De la même façon, je continuai au deuxième et au troisième étages. Mais les gens ici avaient été mutés récemment, donc il y avait peu de chances qu'ils soient sous l'influence du foyer Lamech, que nous pensions être le cerveau.
Jusqu'ici, je n'avais à faire attention qu'aux quelques noms du rez-de-chaussée, donc je ne sentais pas grand danger. Je disais qu'ils avaient une mauvaise réputation, mais c'était surtout du niveau de ventes par canaux illégaux ou de détournements — des choses présentes dans tous les royaumes.
À tout le moins, ce ne devaient pas être des gens qui feraient disparaître les Aventuriers dépêchés comme ce fut le cas pour Letina.
« Donc le quatrième étage, c'est le vrai enjeu. »
Me préparant mentalement, je gravillis l'escalier.
J'aperçus des boucles dorées qui m'attendaient au bout. Plus exactement, Letina m'attendait.
« Mais c'est n'importe quoi ! D'abord vous me chassez et ensuite vous commencez à rôder dans le dortoir ! » « Écoutez, Letina, normalement vous devriez être au bâtiment scolaire à cette heure-ci. » « J'ai prévenu les professeurs que je m'occupais de l'élève transférée, donc il n'y a pas de problème ! » « … Quel casse-pieds monumental. »
À quoi bon avoir retardé mon transfert si elle doit me coller comme ça ? Je veux dire, je n'ai rien contre le fait qu'elle s'accroche à moi, mais j'aurais aimé qu'elle prenne en compte le moment et l'endroit.

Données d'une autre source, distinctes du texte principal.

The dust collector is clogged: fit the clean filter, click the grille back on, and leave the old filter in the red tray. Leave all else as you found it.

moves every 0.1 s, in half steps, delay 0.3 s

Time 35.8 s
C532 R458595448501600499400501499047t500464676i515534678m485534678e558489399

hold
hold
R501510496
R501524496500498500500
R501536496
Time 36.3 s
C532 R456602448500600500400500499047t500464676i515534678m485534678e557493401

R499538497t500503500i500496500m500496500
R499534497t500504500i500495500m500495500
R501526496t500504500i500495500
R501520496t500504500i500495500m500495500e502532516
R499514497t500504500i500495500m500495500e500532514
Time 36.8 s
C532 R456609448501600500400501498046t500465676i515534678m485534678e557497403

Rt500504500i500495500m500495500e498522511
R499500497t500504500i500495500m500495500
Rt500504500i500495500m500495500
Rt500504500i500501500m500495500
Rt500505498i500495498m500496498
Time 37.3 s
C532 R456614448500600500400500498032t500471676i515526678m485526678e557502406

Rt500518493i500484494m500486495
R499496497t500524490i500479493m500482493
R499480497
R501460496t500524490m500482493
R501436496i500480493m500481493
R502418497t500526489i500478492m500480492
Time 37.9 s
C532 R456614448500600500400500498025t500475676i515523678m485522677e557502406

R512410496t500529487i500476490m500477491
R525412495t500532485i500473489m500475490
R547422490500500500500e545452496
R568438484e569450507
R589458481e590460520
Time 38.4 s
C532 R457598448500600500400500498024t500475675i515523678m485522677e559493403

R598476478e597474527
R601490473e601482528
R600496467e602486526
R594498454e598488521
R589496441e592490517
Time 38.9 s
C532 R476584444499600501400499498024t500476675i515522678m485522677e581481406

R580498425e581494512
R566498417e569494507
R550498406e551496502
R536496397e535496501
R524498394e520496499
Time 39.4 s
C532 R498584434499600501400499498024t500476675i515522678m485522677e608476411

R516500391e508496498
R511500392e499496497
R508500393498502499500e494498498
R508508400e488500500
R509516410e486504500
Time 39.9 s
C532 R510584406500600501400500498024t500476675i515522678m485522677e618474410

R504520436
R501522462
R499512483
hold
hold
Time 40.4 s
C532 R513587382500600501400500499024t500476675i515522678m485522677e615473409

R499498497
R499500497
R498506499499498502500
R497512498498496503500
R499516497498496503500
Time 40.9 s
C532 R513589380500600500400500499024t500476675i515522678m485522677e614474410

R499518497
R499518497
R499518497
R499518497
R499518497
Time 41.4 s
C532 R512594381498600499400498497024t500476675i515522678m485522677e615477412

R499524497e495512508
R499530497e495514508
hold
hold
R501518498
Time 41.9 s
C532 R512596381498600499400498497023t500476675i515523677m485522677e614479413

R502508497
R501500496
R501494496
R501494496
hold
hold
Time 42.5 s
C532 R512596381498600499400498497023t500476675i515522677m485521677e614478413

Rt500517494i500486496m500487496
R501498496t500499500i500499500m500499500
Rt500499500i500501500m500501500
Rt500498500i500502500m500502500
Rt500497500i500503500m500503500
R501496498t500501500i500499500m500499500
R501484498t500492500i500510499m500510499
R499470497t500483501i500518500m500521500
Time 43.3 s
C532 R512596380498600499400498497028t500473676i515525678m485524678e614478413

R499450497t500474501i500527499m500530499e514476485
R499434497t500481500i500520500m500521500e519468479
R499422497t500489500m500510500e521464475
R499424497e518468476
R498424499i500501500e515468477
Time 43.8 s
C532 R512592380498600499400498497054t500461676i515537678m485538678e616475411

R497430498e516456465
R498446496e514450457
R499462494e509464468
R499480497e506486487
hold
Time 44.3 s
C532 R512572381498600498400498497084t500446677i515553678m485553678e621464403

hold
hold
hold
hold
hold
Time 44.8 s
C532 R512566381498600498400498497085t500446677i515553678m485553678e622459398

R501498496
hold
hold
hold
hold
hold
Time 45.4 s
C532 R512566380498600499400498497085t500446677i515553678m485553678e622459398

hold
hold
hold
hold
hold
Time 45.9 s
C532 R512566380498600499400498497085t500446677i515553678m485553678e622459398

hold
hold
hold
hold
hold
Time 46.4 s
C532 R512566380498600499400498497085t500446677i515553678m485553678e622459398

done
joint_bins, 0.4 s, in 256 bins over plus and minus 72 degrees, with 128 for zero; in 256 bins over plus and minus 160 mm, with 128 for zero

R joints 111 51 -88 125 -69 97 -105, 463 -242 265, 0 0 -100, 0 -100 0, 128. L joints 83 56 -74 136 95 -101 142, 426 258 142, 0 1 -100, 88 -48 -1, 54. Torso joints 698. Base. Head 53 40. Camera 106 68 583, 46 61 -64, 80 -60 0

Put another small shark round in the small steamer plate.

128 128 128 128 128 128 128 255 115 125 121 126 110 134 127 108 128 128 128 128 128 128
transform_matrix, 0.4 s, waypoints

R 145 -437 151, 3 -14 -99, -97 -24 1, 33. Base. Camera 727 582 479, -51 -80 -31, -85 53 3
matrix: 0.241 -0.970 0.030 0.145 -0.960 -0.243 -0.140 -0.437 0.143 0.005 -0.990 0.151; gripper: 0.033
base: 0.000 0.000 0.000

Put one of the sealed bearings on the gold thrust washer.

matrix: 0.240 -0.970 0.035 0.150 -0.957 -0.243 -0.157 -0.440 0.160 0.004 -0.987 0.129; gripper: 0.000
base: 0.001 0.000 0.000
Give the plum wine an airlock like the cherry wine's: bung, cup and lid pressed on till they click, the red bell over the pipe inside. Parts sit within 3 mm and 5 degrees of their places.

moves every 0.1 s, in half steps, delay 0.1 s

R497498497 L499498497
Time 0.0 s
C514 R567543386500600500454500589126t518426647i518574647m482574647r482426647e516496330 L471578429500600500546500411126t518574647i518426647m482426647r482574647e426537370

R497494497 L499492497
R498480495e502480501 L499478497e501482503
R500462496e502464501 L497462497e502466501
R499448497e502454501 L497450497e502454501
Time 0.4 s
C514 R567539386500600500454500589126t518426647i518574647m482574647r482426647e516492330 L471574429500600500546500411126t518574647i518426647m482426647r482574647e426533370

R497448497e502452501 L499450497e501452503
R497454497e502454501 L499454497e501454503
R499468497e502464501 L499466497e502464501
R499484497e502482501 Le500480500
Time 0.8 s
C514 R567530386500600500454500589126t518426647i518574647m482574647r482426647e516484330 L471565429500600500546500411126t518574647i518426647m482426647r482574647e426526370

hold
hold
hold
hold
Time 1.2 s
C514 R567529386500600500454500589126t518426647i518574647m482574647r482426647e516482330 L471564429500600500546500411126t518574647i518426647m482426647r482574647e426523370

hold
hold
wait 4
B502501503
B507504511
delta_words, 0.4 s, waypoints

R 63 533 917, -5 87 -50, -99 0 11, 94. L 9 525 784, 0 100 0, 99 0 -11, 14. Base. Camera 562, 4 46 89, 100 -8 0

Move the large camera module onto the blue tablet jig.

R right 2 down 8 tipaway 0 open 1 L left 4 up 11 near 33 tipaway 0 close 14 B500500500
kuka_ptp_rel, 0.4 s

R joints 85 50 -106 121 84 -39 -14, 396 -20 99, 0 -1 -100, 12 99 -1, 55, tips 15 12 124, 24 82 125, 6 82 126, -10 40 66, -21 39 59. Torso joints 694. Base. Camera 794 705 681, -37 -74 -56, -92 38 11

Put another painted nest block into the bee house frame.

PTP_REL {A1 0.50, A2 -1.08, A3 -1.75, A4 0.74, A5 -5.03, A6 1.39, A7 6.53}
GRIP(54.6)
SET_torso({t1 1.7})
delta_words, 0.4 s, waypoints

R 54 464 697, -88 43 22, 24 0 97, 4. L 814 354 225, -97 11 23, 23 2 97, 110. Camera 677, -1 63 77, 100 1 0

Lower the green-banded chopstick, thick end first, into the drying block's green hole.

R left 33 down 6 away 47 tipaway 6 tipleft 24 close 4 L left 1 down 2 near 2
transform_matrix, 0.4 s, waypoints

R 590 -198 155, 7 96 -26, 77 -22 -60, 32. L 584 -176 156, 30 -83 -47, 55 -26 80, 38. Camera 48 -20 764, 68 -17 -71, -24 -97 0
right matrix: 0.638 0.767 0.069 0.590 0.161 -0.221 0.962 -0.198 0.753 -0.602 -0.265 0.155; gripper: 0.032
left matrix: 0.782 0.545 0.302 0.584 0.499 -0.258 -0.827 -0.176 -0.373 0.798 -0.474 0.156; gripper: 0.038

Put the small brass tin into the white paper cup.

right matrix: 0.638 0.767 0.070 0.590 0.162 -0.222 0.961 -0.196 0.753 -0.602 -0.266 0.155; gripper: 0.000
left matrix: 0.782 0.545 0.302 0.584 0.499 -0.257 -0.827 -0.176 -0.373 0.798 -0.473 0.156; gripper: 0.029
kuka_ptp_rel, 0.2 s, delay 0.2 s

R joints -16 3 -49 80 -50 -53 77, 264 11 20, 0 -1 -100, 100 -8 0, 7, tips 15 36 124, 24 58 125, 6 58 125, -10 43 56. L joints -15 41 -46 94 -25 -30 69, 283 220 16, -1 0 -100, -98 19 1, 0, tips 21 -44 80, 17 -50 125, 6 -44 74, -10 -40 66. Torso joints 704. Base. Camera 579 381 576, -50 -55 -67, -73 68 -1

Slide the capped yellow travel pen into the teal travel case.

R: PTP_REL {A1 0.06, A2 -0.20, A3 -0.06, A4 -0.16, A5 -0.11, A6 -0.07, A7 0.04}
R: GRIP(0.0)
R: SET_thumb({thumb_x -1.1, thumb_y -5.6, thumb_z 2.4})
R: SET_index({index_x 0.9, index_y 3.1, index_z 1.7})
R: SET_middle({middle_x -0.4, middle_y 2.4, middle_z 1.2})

« Bon, il y a peu de monde aujourd'hui, mais faites attention quand il y en a plus, d'accord ? » « Je ne suis pas si dénuée de principes. Comptez sur moi. » « J'espère bien… »
Je poussai un gros soupir et montai, lui tapotant l'épaule en la croisant. En réponse, elle éclata d'un large sourire et m'enlaça par-derrière.
« Letina, vos pectoraux me font mal. » « Grrrrrrr ! Faire la maligne sous prétexte que les vôtres sont un peu plus gros, hein ?! »
C'était une bruyante, mais même ce côté d'elle me manquait, et ça me soulagea.